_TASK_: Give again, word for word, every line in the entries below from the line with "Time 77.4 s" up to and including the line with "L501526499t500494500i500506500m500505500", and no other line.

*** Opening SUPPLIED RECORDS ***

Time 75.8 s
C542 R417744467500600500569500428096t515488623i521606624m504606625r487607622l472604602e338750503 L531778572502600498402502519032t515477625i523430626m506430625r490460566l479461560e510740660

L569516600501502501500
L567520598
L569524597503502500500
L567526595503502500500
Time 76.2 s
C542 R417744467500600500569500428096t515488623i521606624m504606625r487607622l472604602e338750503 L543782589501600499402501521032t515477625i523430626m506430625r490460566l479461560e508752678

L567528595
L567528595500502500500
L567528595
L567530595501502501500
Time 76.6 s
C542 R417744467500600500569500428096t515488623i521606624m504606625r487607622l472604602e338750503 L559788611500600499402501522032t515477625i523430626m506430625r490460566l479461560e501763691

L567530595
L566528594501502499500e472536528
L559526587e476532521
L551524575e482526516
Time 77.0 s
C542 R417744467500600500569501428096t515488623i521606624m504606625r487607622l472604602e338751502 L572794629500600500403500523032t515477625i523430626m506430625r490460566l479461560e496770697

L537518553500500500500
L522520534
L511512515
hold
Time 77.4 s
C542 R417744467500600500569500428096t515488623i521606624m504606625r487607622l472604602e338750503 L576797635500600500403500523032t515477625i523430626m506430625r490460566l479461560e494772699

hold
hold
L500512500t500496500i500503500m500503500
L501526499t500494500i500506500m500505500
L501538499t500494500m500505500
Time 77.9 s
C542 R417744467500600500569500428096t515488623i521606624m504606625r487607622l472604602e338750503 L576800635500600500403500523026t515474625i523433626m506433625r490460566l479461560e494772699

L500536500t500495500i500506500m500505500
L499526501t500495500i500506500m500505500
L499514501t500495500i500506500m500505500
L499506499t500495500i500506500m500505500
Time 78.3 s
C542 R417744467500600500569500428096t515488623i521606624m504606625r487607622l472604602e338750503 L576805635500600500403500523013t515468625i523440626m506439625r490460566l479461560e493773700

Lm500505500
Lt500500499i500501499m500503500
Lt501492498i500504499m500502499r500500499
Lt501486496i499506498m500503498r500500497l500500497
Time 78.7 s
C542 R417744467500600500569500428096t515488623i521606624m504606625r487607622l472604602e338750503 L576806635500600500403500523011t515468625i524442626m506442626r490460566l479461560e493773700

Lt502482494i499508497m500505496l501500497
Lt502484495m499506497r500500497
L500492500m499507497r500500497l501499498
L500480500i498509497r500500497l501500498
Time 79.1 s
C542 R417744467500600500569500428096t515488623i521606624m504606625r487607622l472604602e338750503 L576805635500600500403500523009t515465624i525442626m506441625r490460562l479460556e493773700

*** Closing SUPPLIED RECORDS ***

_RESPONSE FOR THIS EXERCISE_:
Time 77.4 s
C542 R417744467500600500569500428096t515488623i521606624m504606625r487607622l472604602e338750503 L576797635500600500403500523032t515477625i523430626m506430625r490460566l479461560e494772699

hold
hold
L500512500t500496500i500503500m500503500
L501526499t500494500i500506500m500505500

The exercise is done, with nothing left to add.